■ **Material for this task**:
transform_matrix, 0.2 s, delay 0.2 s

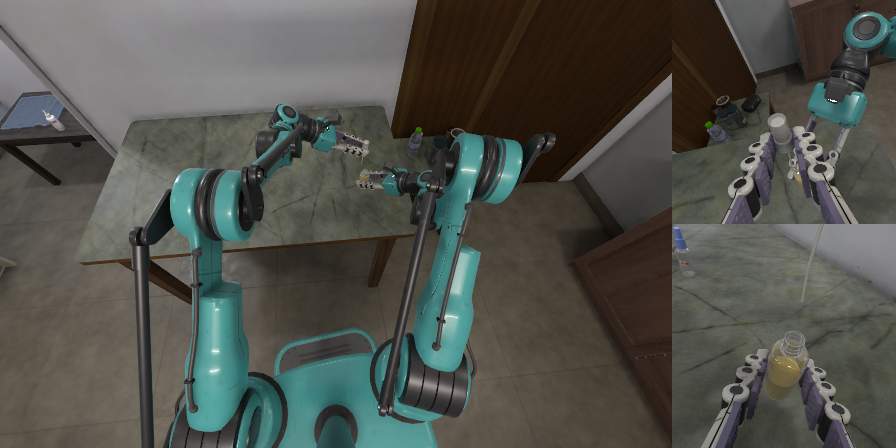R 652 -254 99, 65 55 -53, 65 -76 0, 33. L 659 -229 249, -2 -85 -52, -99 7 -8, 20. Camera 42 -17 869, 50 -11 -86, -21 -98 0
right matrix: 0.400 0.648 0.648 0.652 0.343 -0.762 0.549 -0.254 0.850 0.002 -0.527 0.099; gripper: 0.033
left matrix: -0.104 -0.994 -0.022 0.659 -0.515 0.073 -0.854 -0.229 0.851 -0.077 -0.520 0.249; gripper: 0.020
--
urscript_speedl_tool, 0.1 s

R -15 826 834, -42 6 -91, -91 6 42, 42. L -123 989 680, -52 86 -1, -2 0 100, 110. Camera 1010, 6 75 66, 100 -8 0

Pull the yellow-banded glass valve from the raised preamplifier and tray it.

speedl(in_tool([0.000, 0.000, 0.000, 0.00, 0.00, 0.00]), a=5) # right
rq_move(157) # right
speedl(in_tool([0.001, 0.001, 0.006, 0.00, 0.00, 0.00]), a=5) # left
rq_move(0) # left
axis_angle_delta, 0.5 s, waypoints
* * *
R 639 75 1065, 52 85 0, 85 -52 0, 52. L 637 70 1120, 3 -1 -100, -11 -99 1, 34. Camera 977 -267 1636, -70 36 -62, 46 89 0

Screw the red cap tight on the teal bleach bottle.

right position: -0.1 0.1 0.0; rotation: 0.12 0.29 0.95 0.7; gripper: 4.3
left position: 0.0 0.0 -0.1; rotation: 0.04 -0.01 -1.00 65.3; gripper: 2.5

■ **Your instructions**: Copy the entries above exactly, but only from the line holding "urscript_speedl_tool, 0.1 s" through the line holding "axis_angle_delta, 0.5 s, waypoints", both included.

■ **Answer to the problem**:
urscript_speedl_tool, 0.1 s

R -15 826 834, -42 6 -91, -91 6 42, 42. L -123 989 680, -52 86 -1, -2 0 100, 110. Camera 1010, 6 75 66, 100 -8 0

Pull the yellow-banded glass valve from the raised preamplifier and tray it.

speedl(in_tool([0.000, 0.000, 0.000, 0.00, 0.00, 0.00]), a=5) # right
rq_move(157) # right
speedl(in_tool([0.001, 0.001, 0.006, 0.00, 0.00, 0.00]), a=5) # left
rq_move(0) # left
axis_angle_delta, 0.5 s, waypoints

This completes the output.